Ramirez identified three steps to building a predictive analytics model: data collection and preparation; the creation and evaluation of a model; and the deployment of customer information into the model. “The fuel for predictive analytics is…[what] we can consider as data. It’s not that the data is different, [it’s that] there are some things that we never actually thought of as data that we could use as part of predictive analysis,” he added.

But it’s important not to view customers as abstractions, said Randi Busse, president at Workforce Development Group, during her session “Turning Customers into Brand Advocates.” “We look at customers as numbers—we look at them as interruptions, instead of as the reason we’re here in the first place,” she told the audience. “We act like the people we are serving are the enemy.”

“Customers want to be loyal to you; they don’t want to have to go look for a new bank, for a new insurance company, they don’t want to have to go look for a new doctor,” she continued. “But we don’t necessarily roll out the red carpet and make it easy for them to remain loyal to us. If you want your customers to be brand advocates, you’ve got to act like it, and it starts with who you’re hiring, and who you have representing your business…and how easy you’re making it for your employees to go above and beyond to delight customers.”

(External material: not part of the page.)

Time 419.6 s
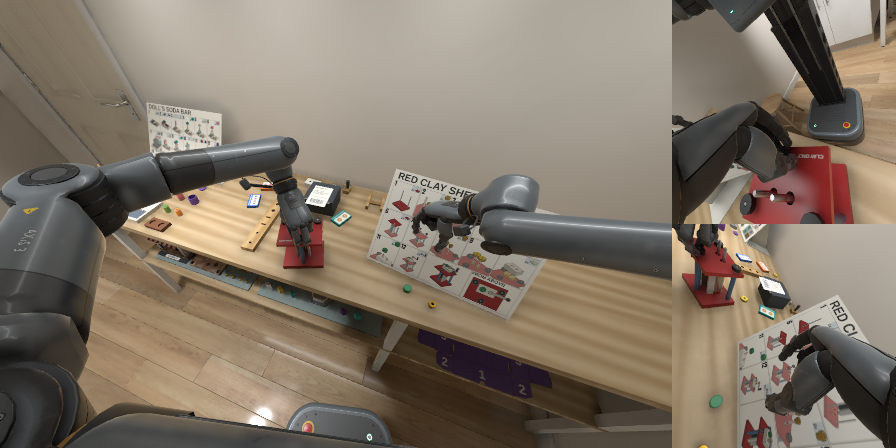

She noted that companies need to realize they’re not alone in competing for customers’ business. “Your customers have choices, and the experience that you provide is often the only differentiator between you and your competition.” Busse outlined seven components in turning customers into brand advocates: (1) treat customers like they are family; (2) be where your customers are; (3) solicit feedback and act on it; (4) make it easy for customers; (5) put yourself in your customer’s shoes; (6) provide a consistent human-to-human experience; and (7) provide a customized experience.